Expectations are like pre-scripting an interaction or experience. In improv terms, it’s playing the end of the scene.

If I’m expecting my lesson to go well or my husband to laugh uproariously at my joke or my kids to react this way or that, I’m focused on what could be. That means I’m not focused on what is.

The antidote to expectations?

Curiosity.

Be curious about how the other person is actually reacting. But also, be curious about yourself when your expectations creep back up.

If you’re experiencing high expectations and the corresponding high disappointment, try this:

Clear Your Mind

During one improv workshop, Keith Johnstone told me to clear my mind and start again. Somehow he knew I was pre-scripting my scene. Before I even said a word.

Try this in your own life. If you find yourself expecting the moon, clear your mind and start again.

Shift Your Focus

Another strategy for managing bloated expectations is to stop thinking about your expectations and start focusing on what’s really going on.

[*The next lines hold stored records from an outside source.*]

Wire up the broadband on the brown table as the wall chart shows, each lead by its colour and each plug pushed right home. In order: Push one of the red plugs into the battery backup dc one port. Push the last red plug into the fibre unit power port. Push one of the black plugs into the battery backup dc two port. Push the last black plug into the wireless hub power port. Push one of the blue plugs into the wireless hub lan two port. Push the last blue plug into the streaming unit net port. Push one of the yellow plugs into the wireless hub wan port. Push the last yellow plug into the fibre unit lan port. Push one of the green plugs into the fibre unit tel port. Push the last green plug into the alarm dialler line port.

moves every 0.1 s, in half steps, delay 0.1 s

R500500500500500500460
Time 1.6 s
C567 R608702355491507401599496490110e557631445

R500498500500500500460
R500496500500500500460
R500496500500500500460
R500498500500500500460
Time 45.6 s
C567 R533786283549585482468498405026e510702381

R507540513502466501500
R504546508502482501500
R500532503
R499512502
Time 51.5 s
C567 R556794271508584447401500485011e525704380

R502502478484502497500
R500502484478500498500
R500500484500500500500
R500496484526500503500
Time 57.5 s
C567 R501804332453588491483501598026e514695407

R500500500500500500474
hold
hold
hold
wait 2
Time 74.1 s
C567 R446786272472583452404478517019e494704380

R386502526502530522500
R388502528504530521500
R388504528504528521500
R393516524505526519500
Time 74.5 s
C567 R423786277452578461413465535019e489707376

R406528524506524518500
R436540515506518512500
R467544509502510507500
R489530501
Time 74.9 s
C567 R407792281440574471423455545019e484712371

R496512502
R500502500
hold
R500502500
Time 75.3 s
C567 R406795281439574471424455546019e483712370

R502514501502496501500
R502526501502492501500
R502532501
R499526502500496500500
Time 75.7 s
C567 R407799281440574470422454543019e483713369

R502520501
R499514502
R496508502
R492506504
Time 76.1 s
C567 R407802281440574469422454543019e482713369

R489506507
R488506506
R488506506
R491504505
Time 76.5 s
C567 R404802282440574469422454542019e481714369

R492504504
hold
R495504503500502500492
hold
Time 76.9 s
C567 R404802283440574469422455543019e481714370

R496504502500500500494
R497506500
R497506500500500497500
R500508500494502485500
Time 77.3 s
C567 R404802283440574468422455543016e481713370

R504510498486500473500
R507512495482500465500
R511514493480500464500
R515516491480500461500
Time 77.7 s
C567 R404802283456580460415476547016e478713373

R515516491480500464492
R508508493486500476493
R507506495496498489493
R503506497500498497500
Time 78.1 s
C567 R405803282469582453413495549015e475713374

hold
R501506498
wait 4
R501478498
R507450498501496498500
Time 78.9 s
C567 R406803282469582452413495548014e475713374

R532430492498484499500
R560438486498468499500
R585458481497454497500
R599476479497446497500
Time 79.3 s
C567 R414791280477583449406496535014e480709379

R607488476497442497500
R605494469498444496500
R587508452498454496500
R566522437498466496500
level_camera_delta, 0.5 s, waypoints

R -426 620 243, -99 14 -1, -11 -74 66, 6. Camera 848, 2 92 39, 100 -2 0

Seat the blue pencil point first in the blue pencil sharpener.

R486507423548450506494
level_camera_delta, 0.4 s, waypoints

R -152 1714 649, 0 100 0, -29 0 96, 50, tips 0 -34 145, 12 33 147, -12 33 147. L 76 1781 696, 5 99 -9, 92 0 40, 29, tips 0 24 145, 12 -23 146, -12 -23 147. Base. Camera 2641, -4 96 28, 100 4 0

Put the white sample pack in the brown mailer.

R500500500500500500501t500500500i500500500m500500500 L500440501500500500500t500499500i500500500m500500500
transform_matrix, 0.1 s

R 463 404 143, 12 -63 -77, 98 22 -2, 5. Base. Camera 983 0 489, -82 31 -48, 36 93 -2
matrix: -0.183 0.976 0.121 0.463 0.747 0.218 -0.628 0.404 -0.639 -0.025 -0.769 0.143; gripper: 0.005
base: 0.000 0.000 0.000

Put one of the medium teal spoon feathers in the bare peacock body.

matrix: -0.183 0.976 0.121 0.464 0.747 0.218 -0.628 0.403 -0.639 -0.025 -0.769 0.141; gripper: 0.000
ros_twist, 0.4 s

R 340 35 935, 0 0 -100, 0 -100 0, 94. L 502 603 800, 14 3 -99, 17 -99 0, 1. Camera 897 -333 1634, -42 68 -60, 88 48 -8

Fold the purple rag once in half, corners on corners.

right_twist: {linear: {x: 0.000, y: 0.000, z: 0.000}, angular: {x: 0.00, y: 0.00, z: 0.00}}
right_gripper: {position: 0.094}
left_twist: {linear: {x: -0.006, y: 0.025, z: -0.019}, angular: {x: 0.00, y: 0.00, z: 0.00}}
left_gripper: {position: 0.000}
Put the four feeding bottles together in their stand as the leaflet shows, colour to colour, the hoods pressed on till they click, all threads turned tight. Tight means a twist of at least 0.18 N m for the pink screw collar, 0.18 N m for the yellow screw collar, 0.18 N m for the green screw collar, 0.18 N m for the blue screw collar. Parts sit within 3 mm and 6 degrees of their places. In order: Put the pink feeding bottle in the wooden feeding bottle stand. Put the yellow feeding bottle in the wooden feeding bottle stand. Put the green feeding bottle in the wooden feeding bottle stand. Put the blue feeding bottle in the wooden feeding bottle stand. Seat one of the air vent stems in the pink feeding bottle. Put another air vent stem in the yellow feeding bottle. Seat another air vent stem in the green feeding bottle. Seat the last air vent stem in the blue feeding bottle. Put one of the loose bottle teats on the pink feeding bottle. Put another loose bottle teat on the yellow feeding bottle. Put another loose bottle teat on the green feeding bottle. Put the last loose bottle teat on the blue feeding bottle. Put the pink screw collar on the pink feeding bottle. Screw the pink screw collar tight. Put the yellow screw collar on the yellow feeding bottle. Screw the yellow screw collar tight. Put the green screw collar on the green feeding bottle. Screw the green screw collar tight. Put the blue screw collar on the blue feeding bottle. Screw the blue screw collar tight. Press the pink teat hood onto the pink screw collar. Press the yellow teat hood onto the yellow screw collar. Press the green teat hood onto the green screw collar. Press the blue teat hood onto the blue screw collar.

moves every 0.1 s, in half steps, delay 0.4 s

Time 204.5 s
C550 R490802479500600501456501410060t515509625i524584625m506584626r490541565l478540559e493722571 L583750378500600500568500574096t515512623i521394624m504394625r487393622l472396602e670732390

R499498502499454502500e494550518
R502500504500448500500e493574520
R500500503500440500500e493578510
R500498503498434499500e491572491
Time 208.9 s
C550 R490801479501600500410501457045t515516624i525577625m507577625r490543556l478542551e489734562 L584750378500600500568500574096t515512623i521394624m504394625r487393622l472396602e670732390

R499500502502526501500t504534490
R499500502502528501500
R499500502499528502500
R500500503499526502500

If I’m expecting my class to go swimmingly, I can catch myself and then put all my energy into circulating the room to see how everything is actually going for each of my students. I can ask questions and listen intently. This consumes all my available brain space (it feels like there’s less and less of that the older I get), leaving no room to ruminate on what could be.

If you expect miracles and magic, try shifting your attention to the here and now. Ask questions. Get curious. Stay open.

I often find that when I shift away from pre-scripting and toward being in the moment, everyone has a much better experience.

Sing It Away

And if all this fails, just sing a little sing-songy tune: “Lower your expectations.”

We’re here. We’re alive. We’re all doing our best. Now that’s something to be happy about, isn’t it?

References

Kaufman, I. (2021.). How to lower your expectations. Psychology Today.

Rutledge, R. B., Skandali, N., Dayan, P., & Dolan, R. J. (2014). A computational and neural model of momentary subjective well-being. Proceedings of the National Academy of Sciences, 111(33), 12252–12257.

The Great Brain Experiment: Crowdsourcing data on how we think and act. UCL News. (2022, May 6).

Wagstaff, K. (2014, August 4). Happiness equation solved: Lower your expectations. TODAY.com.